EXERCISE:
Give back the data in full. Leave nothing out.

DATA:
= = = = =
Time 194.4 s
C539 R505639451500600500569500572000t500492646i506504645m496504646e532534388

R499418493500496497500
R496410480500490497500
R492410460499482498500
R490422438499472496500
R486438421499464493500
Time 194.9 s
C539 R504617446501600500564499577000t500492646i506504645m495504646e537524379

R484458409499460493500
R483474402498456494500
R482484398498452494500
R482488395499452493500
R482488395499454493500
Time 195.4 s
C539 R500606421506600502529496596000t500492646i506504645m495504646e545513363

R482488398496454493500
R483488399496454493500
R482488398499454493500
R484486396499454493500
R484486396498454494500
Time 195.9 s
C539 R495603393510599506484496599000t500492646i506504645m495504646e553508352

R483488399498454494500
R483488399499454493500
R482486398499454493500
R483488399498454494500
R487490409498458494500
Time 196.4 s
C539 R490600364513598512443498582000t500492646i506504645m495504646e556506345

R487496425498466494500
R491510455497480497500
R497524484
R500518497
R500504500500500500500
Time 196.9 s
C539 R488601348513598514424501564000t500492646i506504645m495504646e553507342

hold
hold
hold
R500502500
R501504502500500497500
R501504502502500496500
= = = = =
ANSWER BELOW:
Time 194.4 s
C539 R505639451500600500569500572000t500492646i506504645m496504646e532534388

R499418493500496497500
R496410480500490497500
R492410460499482498500
R490422438499472496500
R486438421499464493500
Time 194.9 s
C539 R504617446501600500564499577000t500492646i506504645m495504646e537524379

R484458409499460493500
R483474402498456494500
R482484398498452494500
R482488395499452493500
R482488395499454493500
Time 195.4 s
C539 R500606421506600502529496596000t500492646i506504645m495504646e545513363

R482488398496454493500
R483488399496454493500
R482488398499454493500
R484486396499454493500
R484486396498454494500
Time 195.9 s
C539 R495603393510599506484496599000t500492646i506504645m495504646e553508352

R483488399498454494500
R483488399499454493500
R482486398499454493500
R483488399498454494500
R487490409498458494500
Time 196.4 s
C539 R490600364513598512443498582000t500492646i506504645m495504646e556506345

R487496425498466494500
R491510455497480497500
R497524484
R500518497
R500504500500500500500
Time 196.9 s
C539 R488601348513598514424501564000t500492646i506504645m495504646e553507342

hold
hold
hold
R500502500
R501504502500500497500
R501504502502500496500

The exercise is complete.